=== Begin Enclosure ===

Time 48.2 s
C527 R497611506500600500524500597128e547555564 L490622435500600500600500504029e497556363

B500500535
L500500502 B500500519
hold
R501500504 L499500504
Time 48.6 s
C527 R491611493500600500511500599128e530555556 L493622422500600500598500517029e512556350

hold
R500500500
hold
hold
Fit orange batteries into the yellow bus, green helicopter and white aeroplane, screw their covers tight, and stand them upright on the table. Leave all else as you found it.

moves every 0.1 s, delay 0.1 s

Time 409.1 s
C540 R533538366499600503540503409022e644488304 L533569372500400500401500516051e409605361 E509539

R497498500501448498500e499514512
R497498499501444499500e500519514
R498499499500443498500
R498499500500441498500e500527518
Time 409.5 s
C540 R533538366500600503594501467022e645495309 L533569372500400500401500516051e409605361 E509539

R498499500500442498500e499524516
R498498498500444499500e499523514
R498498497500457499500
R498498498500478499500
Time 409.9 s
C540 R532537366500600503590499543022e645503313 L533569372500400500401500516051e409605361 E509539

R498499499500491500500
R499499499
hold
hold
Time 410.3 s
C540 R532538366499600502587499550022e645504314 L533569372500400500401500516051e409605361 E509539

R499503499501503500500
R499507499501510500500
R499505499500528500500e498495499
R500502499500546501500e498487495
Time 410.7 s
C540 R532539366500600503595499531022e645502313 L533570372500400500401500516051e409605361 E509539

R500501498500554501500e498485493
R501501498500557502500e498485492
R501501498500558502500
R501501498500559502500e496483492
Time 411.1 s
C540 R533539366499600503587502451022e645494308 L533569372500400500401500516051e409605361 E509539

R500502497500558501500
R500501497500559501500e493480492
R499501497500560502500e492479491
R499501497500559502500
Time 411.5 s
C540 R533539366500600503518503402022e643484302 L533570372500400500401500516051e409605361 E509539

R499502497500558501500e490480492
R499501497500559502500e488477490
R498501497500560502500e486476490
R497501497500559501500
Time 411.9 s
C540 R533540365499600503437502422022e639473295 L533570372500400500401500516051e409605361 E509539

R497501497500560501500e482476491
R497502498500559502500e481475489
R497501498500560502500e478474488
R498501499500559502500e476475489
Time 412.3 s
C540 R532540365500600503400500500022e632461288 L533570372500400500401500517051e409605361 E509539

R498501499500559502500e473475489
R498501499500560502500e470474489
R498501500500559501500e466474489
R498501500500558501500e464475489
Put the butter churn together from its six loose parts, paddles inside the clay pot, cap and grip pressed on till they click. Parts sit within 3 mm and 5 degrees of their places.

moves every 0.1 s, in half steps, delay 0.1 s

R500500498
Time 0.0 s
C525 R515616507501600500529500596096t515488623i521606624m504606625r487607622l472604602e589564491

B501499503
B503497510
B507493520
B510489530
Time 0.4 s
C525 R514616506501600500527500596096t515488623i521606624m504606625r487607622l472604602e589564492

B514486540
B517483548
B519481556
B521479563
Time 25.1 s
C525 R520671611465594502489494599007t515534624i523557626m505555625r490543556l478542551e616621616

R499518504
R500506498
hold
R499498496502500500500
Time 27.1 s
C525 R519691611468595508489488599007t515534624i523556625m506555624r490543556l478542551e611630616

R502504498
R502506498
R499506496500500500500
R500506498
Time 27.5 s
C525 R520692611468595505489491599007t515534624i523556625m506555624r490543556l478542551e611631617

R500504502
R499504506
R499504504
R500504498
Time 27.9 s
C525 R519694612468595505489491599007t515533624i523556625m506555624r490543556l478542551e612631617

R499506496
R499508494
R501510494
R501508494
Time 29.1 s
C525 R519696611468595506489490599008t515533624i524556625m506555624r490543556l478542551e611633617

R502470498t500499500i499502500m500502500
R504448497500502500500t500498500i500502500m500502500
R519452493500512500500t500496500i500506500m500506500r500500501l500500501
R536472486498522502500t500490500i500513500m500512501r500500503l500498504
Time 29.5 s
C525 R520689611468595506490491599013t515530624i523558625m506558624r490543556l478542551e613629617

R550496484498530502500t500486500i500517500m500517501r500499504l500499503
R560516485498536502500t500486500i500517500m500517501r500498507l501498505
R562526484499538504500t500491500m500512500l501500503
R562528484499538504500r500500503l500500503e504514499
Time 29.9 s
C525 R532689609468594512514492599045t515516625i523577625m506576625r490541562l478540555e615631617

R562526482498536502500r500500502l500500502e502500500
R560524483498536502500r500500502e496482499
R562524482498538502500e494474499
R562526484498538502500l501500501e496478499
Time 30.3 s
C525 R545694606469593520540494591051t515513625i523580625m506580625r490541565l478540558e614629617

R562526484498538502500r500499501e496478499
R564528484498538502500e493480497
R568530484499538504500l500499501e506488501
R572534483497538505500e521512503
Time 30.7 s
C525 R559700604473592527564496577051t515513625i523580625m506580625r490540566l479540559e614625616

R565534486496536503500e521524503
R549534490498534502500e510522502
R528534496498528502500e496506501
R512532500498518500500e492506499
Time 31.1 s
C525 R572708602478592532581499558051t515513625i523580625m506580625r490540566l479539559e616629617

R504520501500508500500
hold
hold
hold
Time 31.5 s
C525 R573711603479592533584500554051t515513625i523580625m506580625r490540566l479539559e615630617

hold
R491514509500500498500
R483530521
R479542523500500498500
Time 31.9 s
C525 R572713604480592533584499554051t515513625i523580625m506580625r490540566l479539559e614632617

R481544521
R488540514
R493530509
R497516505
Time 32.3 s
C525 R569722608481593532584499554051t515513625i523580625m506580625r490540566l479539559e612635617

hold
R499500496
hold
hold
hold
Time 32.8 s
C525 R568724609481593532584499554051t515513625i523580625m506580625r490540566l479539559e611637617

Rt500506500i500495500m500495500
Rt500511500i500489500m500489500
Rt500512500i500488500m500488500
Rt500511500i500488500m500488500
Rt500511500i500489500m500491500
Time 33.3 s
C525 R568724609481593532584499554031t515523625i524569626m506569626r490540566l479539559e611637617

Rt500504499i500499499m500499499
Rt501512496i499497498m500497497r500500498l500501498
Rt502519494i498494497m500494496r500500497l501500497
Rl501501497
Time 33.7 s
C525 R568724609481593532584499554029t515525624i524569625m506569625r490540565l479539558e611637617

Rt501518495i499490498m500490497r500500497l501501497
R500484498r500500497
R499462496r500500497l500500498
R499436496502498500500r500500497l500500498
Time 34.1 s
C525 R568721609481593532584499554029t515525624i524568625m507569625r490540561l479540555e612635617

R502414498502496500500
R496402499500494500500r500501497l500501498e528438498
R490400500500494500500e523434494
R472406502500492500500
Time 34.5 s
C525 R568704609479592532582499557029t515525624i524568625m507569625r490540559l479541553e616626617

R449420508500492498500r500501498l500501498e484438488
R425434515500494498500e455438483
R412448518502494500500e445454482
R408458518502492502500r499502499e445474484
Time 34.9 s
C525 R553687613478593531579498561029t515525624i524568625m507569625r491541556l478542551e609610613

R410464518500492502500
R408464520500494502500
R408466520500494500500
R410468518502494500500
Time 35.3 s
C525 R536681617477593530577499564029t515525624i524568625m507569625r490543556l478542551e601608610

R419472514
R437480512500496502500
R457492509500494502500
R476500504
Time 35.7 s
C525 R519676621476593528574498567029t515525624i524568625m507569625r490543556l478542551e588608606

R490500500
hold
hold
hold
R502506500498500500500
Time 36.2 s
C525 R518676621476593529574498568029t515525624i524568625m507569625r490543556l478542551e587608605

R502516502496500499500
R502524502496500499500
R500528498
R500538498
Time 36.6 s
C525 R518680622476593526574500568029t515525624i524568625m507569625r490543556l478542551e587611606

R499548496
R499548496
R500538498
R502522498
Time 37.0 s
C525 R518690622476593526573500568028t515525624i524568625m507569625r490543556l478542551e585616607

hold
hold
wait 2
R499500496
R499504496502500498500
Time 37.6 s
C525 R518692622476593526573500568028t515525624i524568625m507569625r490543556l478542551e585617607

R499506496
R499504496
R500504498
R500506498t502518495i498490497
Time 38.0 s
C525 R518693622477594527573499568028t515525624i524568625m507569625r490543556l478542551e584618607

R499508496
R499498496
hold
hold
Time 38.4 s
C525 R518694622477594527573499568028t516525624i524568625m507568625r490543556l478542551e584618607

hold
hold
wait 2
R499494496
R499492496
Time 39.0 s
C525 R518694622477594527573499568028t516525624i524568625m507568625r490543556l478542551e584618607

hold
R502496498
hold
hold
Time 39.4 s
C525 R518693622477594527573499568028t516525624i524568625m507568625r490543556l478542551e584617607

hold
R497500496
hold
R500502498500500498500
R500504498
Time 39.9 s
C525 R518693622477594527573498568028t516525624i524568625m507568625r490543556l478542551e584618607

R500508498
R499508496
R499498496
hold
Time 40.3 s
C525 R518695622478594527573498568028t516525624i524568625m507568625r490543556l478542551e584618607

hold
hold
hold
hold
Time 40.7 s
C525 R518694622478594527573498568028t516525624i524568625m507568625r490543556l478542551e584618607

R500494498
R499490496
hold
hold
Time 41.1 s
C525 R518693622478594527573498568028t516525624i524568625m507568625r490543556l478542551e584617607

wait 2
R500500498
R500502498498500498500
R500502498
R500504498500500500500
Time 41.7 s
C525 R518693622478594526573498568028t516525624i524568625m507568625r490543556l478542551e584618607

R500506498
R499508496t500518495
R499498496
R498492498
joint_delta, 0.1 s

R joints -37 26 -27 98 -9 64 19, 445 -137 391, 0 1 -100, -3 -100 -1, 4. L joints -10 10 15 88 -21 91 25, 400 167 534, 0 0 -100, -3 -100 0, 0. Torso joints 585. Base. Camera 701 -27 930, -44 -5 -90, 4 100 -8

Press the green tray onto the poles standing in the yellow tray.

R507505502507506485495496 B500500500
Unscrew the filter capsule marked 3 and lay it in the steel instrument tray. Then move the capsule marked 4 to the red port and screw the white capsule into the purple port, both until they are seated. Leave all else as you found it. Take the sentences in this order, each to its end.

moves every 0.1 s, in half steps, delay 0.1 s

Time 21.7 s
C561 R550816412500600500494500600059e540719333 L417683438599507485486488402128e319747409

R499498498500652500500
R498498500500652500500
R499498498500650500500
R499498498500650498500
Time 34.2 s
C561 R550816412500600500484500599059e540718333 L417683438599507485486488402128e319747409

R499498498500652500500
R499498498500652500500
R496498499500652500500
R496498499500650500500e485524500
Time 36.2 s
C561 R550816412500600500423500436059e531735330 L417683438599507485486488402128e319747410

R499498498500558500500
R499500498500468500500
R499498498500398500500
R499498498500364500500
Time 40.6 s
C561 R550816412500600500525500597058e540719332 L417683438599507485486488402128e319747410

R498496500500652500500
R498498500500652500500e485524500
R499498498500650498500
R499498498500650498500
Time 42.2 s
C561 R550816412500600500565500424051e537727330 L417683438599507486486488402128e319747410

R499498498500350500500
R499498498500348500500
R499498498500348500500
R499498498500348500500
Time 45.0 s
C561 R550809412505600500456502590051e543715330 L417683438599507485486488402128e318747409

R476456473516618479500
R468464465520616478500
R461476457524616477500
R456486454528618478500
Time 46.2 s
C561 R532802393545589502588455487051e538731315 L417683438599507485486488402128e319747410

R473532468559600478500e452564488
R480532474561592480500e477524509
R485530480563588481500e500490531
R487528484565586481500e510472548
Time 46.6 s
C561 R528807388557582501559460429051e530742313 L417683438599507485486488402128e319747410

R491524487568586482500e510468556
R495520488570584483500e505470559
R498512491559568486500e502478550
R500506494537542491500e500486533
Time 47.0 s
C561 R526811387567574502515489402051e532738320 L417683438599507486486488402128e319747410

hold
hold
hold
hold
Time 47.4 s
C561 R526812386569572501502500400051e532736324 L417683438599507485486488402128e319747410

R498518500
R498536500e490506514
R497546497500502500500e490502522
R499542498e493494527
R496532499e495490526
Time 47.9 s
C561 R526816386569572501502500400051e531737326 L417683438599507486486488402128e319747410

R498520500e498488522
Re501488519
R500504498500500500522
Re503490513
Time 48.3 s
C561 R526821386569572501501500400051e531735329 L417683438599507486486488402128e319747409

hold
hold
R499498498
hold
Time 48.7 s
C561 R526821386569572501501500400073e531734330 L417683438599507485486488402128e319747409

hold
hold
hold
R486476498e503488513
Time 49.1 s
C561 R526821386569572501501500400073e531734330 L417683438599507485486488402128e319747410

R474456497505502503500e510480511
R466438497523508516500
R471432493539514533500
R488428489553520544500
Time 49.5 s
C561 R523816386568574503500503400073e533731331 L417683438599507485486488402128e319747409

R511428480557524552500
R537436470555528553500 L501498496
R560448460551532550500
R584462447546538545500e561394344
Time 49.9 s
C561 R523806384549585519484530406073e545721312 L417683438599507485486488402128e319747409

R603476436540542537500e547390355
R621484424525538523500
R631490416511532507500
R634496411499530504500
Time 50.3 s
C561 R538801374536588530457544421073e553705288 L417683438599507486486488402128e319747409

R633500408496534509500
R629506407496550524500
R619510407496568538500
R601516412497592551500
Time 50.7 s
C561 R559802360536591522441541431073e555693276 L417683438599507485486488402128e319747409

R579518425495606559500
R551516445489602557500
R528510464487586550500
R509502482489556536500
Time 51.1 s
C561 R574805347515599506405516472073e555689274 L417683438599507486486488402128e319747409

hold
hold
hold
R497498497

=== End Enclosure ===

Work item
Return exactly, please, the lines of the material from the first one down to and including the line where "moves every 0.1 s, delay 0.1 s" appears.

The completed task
Time 48.2 s
C527 R497611506500600500524500597128e547555564 L490622435500600500600500504029e497556363

B500500535
L500500502 B500500519
hold
R501500504 L499500504
Time 48.6 s
C527 R491611493500600500511500599128e530555556 L493622422500600500598500517029e512556350

hold
R500500500
hold
hold
Fit orange batteries into the yellow bus, green helicopter and white aeroplane, screw their covers tight, and stand them upright on the table. Leave all else as you found it.

moves every 0.1 s, delay 0.1 s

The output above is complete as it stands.